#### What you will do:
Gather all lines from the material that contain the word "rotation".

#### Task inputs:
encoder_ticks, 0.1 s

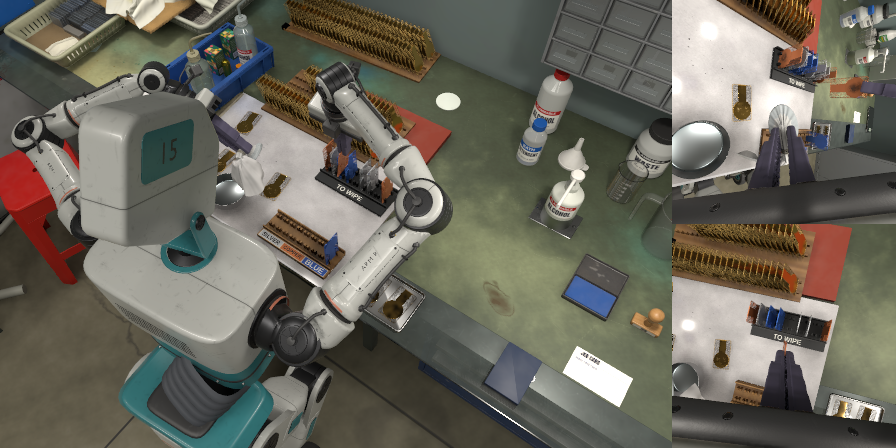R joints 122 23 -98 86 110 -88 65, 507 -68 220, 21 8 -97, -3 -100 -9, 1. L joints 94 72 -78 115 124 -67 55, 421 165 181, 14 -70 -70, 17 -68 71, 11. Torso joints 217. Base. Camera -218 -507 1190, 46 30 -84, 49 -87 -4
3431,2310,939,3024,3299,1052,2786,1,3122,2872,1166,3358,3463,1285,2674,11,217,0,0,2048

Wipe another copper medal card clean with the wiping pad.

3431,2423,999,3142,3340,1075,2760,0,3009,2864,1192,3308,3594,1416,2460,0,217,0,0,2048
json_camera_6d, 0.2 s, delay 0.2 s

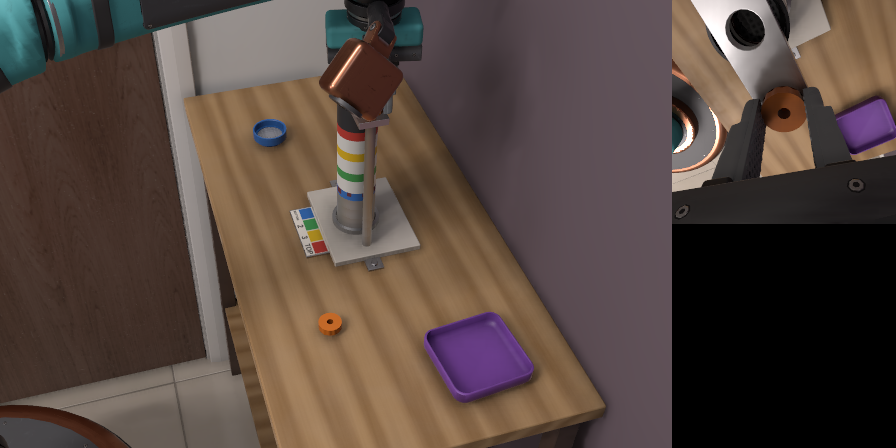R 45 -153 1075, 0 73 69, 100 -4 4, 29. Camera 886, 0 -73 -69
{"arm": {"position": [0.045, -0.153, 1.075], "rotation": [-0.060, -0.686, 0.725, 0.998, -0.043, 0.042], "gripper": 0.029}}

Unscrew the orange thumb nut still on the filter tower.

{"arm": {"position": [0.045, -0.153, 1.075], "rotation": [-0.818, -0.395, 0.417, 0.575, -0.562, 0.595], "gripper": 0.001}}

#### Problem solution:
{"arm": {"position": [0.045, -0.153, 1.075], "rotation": [-0.060, -0.686, 0.725, 0.998, -0.043, 0.042], "gripper": 0.029}}
{"arm": {"position": [0.045, -0.153, 1.075], "rotation": [-0.818, -0.395, 0.417, 0.575, -0.562, 0.595], "gripper": 0.001}}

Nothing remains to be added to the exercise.